February 26, 5PM – 7PM • Seaside Institute, Seaside, FL | Benefiting Alaqua Animal Refuge
Jamie Zimchek: Narrative Abstracts
On Sunday, February 26, please join us from 5PM – 7PM at the Seaside Institute to view the NARRATIVE ABSTRACTS series by artist Jamie Zimchek, benefiting Alaqua Animal Refuge. As part of the evening, Andrès Duany, founder of New Urbanism, will speak about the imminent challenges and prospects of an authentic, non-commercial arts culture along Scenic Highway 30A.
A community affair in support of the arts and new urbanism, Dan Bailey, owner of Amavida Coffee will serve his traditional community paella alongside Jenifer Kuntz, owner of Raw & Juicy, who is baking up and bringing guilt-free Mudslide Pie and vegan chocolate chip cookies. Frasier Hansen owner of Idyll Hounds Brewery will be serving his locally brewed beer. Lyndon Jackson, son of local singer-songwriting legend, Tim Jackson, will be photographing the evening. Kristeena Gearheart is bringing in the sounds as DJ Lady Muse. There will also be wine, water and good times for all.
Works of art from Jamie’s NARRATIVE ABSTRACTS series range from $200 to $4,000 and will include paintings of Scenic Highway 30A and the new urbanist towns of Seaside, Rosemary Beach and Alys Beach. Proceeds benefit the artist, the event, and Alaqua Animal Refuge – a private, nonprofit animal sanctuary committed to serving the Emerald Coast as the premier no-kill refuge, providing protection, shelter and care to animals in need; a full-service animal adoption center; and a peaceful, proactive animal welfare advocate through educational outreach and community programs.
The Seaside Institute is dedicated to engagement, arts, education, and innovation and serves as the center of civic debate, creative expression, intellectual nourishment, and advanced thinking along Scenic Highway 30A, as well as serving as a national platform for education in New Urbanism.

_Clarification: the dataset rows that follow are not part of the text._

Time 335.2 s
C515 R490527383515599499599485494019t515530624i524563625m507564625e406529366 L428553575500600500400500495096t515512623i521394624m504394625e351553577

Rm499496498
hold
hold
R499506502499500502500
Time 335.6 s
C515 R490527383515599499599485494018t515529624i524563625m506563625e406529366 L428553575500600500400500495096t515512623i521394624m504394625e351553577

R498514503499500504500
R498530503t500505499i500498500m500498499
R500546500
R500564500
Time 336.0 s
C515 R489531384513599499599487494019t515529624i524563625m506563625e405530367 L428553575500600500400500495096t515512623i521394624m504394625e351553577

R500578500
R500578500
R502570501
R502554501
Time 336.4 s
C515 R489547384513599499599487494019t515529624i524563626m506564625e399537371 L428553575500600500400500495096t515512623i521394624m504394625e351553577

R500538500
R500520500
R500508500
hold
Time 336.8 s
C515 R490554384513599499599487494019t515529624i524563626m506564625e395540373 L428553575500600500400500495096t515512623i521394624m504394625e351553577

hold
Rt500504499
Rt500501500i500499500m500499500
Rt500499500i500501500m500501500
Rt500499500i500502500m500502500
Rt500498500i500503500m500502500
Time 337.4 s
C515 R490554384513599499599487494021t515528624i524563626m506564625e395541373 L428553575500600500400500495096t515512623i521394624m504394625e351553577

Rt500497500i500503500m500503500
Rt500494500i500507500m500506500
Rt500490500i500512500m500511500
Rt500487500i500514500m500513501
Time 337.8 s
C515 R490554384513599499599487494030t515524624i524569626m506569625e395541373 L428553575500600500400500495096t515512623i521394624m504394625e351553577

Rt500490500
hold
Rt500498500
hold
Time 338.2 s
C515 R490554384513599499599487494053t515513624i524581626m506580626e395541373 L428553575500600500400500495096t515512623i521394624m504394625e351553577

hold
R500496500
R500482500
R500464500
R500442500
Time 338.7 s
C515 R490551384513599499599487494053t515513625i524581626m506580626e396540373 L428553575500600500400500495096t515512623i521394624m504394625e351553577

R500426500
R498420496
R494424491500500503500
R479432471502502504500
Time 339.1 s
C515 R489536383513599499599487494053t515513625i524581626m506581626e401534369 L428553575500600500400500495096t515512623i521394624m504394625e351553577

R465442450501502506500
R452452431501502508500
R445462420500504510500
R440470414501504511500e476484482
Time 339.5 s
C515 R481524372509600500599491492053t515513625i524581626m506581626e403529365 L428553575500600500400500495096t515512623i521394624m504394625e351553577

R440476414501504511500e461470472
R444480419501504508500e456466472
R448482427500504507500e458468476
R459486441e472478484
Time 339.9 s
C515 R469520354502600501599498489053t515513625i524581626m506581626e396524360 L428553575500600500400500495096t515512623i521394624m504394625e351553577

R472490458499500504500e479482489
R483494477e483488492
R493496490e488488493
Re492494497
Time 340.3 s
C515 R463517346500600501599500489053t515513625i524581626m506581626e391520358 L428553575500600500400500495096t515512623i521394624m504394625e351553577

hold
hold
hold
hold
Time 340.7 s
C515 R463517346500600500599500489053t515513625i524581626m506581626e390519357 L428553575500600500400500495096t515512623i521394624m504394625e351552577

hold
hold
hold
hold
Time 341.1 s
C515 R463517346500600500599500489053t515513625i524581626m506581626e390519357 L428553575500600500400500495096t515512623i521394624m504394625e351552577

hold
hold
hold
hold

The Seaside Institute is located at 138 Smolian Circle at Assembly Hall, on the north side of the Lyceum – across the green from the Seaside School. Text or call Anne Hunter at 214-641-1048 for directions or more information.
About the Artist:
Jamie Zimchek was born near Sacramento, California in 1978. She received a BA in Humanities at Newbold College in the UK in 1998, and her MA in Middle East & Mediterranean Studies from King’s College London in 1999. She worked as a freelance photographer, journalist, and college lecturer in both the U.S. and the U.K., supplemented by extensive solo travels through Asia, Africa, the Caribbean, South America, and Europe, before returning to the United States nearly a decade later. Her travel photography and writing have appeared in international magazines, newspapers, and online travel guides; her graphic design work included commissions from the Ethiopian Ambassador to the US. She has painted in oil since her late teens, but it wasn’t until 2008 that she truly transitioned to fine art alone, with work exhibited at Gallery 5 in Richmond, VA and the Baron & Ellie Gordon Galleries in Norfolk, VA, as well as private collections world-wide. Her nomadic instincts, love for design, and history-oriented background heavily inform a multi-media approach that seeks to provide fresh perspective on traditional ideas of beauty and truth. Zimchek’s fine art focus could be described as a mélange of minimalist landscapes and mixed media abstracts that explore the interplay of ideas as they impact the context of memory, time, and place. Her accessory line includes hand painted silk scarves and minimalist jewelry designs in fine metals, both heavily influenced by art and architecture. Her works are collected internationally and locally represented by the Newbill Collection off Ruskin Place in Seaside.
Pulling from her experiences as an academic, traveler and writer, Jamie Zimchek’s artworks are a cerebral synthesis of ideas and social constructs. Her mixed media paintings, or “narrative abstracts” are a form of story-telling, weaving together hints of urban spaces and colorful landscapes from remembered places. On a subtle level, her paintings present visual clues that ask necessary questions – often playfully – about identity of place. More overtly they’re a bold arrangement of colors and arranged spaces punctuated with words and mark making.